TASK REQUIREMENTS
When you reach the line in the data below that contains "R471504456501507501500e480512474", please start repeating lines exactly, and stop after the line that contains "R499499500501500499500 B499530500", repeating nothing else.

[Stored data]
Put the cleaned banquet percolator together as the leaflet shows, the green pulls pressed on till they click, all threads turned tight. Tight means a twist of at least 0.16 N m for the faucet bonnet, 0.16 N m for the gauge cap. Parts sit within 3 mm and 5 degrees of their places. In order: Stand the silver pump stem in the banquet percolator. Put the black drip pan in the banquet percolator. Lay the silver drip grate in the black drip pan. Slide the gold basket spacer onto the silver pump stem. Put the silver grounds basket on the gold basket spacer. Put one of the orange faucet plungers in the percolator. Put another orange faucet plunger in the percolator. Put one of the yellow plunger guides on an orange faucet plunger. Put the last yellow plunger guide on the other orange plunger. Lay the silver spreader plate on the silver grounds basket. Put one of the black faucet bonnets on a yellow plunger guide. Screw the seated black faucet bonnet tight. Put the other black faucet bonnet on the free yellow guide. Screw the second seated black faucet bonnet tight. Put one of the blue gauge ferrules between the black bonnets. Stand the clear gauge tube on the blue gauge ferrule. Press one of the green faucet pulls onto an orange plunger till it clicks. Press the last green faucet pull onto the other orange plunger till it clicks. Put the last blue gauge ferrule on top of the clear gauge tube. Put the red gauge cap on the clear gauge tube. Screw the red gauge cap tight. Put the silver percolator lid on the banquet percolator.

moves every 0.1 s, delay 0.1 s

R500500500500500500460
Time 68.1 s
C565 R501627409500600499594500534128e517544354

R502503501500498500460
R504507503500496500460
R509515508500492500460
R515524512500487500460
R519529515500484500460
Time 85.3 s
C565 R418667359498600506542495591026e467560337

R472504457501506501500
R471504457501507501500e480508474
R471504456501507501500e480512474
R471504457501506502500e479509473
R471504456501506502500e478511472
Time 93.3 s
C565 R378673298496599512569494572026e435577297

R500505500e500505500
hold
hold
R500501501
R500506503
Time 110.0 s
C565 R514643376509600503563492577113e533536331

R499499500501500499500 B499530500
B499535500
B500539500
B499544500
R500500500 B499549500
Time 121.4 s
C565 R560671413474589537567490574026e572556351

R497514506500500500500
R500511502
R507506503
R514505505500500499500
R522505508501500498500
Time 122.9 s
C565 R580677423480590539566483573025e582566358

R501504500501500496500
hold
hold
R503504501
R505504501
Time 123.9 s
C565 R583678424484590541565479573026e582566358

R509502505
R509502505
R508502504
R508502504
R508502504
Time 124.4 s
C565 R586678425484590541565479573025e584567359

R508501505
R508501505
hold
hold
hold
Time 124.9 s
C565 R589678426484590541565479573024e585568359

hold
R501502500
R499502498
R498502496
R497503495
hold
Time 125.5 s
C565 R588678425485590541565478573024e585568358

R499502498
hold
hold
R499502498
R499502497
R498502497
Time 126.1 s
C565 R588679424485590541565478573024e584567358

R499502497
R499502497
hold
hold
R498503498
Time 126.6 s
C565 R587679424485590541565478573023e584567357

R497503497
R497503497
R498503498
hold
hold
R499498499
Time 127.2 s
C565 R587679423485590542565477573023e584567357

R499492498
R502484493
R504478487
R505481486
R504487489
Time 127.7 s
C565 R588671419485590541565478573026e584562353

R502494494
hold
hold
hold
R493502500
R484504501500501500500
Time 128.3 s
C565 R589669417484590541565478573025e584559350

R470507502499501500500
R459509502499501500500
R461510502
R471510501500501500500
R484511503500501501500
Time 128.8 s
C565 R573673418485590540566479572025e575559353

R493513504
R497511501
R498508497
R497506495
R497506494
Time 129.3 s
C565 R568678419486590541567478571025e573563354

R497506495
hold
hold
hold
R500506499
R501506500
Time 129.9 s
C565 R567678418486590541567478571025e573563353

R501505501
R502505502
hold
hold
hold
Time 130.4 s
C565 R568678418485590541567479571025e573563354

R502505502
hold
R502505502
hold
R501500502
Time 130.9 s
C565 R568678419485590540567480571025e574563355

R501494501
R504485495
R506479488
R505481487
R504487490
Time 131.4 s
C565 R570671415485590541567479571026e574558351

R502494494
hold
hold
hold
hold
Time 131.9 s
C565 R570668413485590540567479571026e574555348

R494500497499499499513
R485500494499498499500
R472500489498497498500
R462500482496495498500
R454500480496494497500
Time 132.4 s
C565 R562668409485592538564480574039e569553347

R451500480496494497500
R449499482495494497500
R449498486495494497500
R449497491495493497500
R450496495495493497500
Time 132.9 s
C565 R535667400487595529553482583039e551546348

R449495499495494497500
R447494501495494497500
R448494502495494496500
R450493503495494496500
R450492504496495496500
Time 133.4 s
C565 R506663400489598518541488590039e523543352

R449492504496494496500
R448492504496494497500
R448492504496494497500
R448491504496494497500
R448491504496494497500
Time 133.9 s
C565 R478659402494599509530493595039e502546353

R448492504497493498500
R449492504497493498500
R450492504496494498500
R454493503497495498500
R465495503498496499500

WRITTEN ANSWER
R471504456501507501500e480512474
R471504457501506502500e479509473
R471504456501506502500e478511472
Time 93.3 s
C565 R378673298496599512569494572026e435577297

R500505500e500505500
hold
hold
R500501501
R500506503
Time 110.0 s
C565 R514643376509600503563492577113e533536331

R499499500501500499500 B499530500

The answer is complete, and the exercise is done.